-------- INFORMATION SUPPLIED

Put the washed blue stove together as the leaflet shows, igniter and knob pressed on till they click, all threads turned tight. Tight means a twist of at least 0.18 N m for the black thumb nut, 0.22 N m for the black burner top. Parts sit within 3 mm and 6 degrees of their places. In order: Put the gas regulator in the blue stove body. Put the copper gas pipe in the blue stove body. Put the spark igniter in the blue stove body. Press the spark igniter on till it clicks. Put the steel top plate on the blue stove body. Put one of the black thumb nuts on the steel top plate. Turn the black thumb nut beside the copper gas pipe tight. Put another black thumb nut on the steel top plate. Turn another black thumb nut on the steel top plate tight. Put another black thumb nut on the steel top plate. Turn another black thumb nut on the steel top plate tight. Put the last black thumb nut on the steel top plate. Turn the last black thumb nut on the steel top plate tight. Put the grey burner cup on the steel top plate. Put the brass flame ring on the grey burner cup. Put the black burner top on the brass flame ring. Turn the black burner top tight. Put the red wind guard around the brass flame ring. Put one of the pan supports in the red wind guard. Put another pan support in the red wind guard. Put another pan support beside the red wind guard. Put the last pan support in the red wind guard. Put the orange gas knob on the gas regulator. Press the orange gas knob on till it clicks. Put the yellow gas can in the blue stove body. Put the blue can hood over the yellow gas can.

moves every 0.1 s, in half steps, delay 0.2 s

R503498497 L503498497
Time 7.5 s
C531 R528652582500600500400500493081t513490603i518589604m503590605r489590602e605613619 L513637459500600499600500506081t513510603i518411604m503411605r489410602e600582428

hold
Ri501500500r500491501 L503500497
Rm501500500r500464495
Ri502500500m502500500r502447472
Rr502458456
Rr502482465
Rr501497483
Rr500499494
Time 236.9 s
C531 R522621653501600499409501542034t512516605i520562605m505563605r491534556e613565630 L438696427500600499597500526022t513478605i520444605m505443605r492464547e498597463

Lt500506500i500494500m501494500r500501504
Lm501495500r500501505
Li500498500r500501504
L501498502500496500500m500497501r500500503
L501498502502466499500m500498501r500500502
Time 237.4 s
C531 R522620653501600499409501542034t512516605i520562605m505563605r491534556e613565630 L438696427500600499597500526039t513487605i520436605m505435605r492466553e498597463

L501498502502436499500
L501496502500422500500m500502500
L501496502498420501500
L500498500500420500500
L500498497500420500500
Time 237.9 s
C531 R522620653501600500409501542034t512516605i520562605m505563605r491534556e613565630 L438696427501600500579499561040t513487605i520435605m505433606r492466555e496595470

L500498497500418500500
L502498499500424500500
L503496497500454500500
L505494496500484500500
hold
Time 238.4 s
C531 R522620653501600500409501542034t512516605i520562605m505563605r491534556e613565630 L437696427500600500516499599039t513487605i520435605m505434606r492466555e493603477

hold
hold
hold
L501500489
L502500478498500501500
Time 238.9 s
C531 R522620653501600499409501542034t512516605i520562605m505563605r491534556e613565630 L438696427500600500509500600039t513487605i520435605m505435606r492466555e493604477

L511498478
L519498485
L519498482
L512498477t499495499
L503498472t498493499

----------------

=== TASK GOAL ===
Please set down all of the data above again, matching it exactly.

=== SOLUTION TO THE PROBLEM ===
Put the washed blue stove together as the leaflet shows, igniter and knob pressed on till they click, all threads turned tight. Tight means a twist of at least 0.18 N m for the black thumb nut, 0.22 N m for the black burner top. Parts sit within 3 mm and 6 degrees of their places. In order: Put the gas regulator in the blue stove body. Put the copper gas pipe in the blue stove body. Put the spark igniter in the blue stove body. Press the spark igniter on till it clicks. Put the steel top plate on the blue stove body. Put one of the black thumb nuts on the steel top plate. Turn the black thumb nut beside the copper gas pipe tight. Put another black thumb nut on the steel top plate. Turn another black thumb nut on the steel top plate tight. Put another black thumb nut on the steel top plate. Turn another black thumb nut on the steel top plate tight. Put the last black thumb nut on the steel top plate. Turn the last black thumb nut on the steel top plate tight. Put the grey burner cup on the steel top plate. Put the brass flame ring on the grey burner cup. Put the black burner top on the brass flame ring. Turn the black burner top tight. Put the red wind guard around the brass flame ring. Put one of the pan supports in the red wind guard. Put another pan support in the red wind guard. Put another pan support beside the red wind guard. Put the last pan support in the red wind guard. Put the orange gas knob on the gas regulator. Press the orange gas knob on till it clicks. Put the yellow gas can in the blue stove body. Put the blue can hood over the yellow gas can.

moves every 0.1 s, in half steps, delay 0.2 s

R503498497 L503498497
Time 7.5 s
C531 R528652582500600500400500493081t513490603i518589604m503590605r489590602e605613619 L513637459500600499600500506081t513510603i518411604m503411605r489410602e600582428

hold
Ri501500500r500491501 L503500497
Rm501500500r500464495
Ri502500500m502500500r502447472
Rr502458456
Rr502482465
Rr501497483
Rr500499494
Time 236.9 s
C531 R522621653501600499409501542034t512516605i520562605m505563605r491534556e613565630 L438696427500600499597500526022t513478605i520444605m505443605r492464547e498597463

Lt500506500i500494500m501494500r500501504
Lm501495500r500501505
Li500498500r500501504
L501498502500496500500m500497501r500500503
L501498502502466499500m500498501r500500502
Time 237.4 s
C531 R522620653501600499409501542034t512516605i520562605m505563605r491534556e613565630 L438696427500600499597500526039t513487605i520436605m505435605r492466553e498597463

L501498502502436499500
L501496502500422500500m500502500
L501496502498420501500
L500498500500420500500
L500498497500420500500
Time 237.9 s
C531 R522620653501600500409501542034t512516605i520562605m505563605r491534556e613565630 L438696427501600500579499561040t513487605i520435605m505433606r492466555e496595470

L500498497500418500500
L502498499500424500500
L503496497500454500500
L505494496500484500500
hold
Time 238.4 s
C531 R522620653501600500409501542034t512516605i520562605m505563605r491534556e613565630 L437696427500600500516499599039t513487605i520435605m505434606r492466555e493603477

hold
hold
hold
L501500489
L502500478498500501500
Time 238.9 s
C531 R522620653501600499409501542034t512516605i520562605m505563605r491534556e613565630 L438696427500600500509500600039t513487605i520435605m505435606r492466555e493604477

L511498478
L519498485
L519498482
L512498477t499495499
L503498472t498493499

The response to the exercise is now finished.